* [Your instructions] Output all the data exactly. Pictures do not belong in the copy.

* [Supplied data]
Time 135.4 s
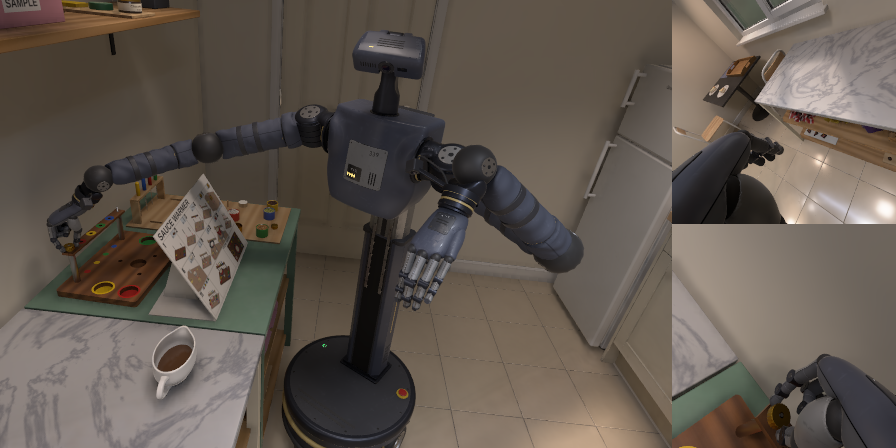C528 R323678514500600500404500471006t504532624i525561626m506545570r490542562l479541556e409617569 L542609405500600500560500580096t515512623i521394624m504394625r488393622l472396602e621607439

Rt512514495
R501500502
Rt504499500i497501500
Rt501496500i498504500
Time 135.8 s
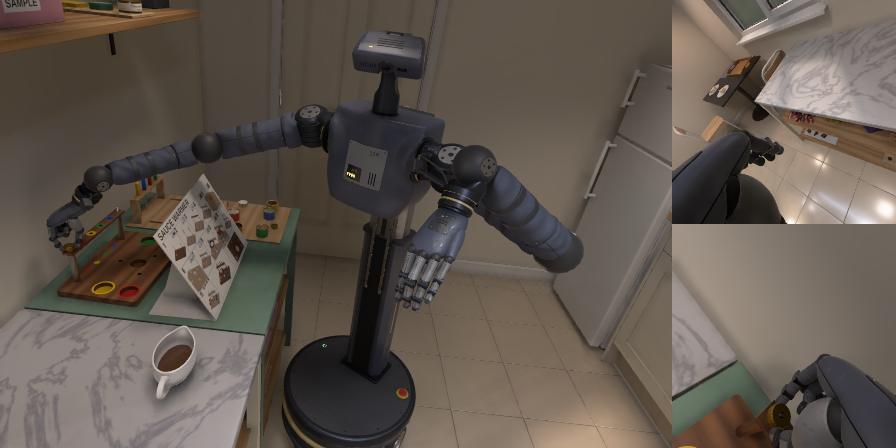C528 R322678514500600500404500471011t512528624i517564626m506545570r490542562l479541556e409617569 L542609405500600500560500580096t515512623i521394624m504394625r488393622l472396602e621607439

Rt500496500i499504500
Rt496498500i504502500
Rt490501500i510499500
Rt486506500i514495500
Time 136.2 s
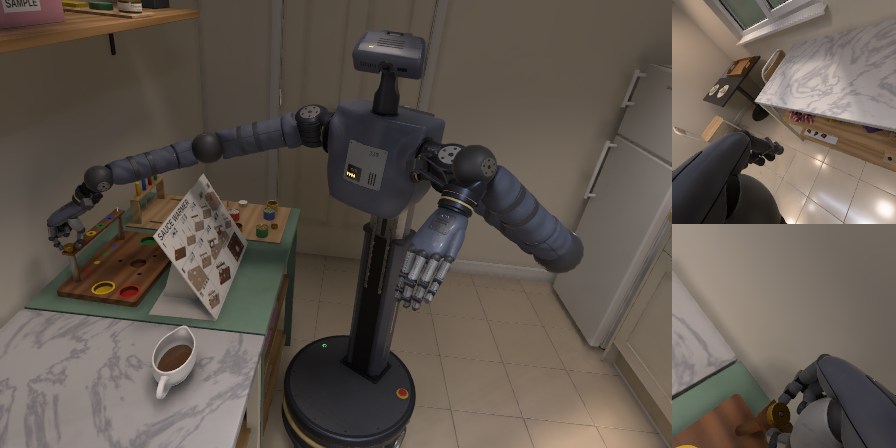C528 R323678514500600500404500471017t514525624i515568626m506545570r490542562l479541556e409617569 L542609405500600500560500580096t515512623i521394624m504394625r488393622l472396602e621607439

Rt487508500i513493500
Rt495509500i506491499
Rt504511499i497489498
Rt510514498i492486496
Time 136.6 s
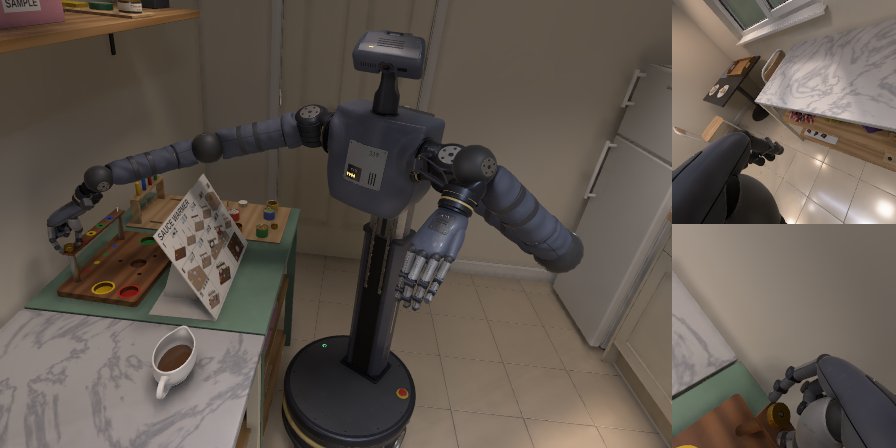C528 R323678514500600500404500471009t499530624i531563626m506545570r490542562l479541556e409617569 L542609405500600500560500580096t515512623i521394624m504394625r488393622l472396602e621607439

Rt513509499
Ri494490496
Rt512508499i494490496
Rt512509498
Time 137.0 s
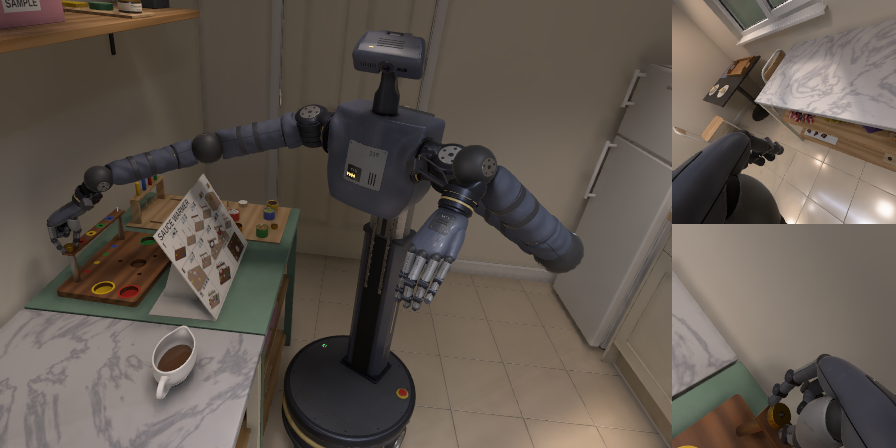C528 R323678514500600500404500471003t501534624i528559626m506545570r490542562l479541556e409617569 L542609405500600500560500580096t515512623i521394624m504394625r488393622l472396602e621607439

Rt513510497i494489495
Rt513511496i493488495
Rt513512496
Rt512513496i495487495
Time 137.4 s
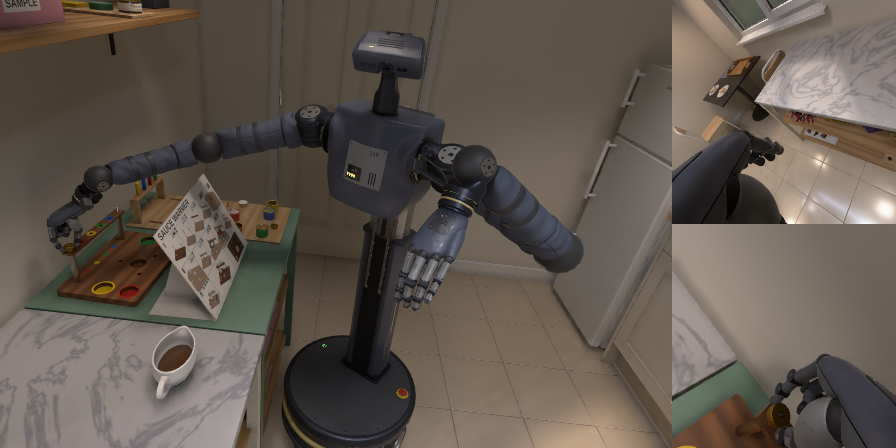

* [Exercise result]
Time 135.4 s
C528 R323678514500600500404500471006t504532624i525561626m506545570r490542562l479541556e409617569 L542609405500600500560500580096t515512623i521394624m504394625r488393622l472396602e621607439

Rt512514495
R501500502
Rt504499500i497501500
Rt501496500i498504500
Time 135.8 s
C528 R322678514500600500404500471011t512528624i517564626m506545570r490542562l479541556e409617569 L542609405500600500560500580096t515512623i521394624m504394625r488393622l472396602e621607439

Rt500496500i499504500
Rt496498500i504502500
Rt490501500i510499500
Rt486506500i514495500
Time 136.2 s
C528 R323678514500600500404500471017t514525624i515568626m506545570r490542562l479541556e409617569 L542609405500600500560500580096t515512623i521394624m504394625r488393622l472396602e621607439

Rt487508500i513493500
Rt495509500i506491499
Rt504511499i497489498
Rt510514498i492486496
Time 136.6 s
C528 R323678514500600500404500471009t499530624i531563626m506545570r490542562l479541556e409617569 L542609405500600500560500580096t515512623i521394624m504394625r488393622l472396602e621607439

Rt513509499
Ri494490496
Rt512508499i494490496
Rt512509498
Time 137.0 s
C528 R323678514500600500404500471003t501534624i528559626m506545570r490542562l479541556e409617569 L542609405500600500560500580096t515512623i521394624m504394625r488393622l472396602e621607439

Rt513510497i494489495
Rt513511496i493488495
Rt513512496
Rt512513496i495487495
Time 137.4 s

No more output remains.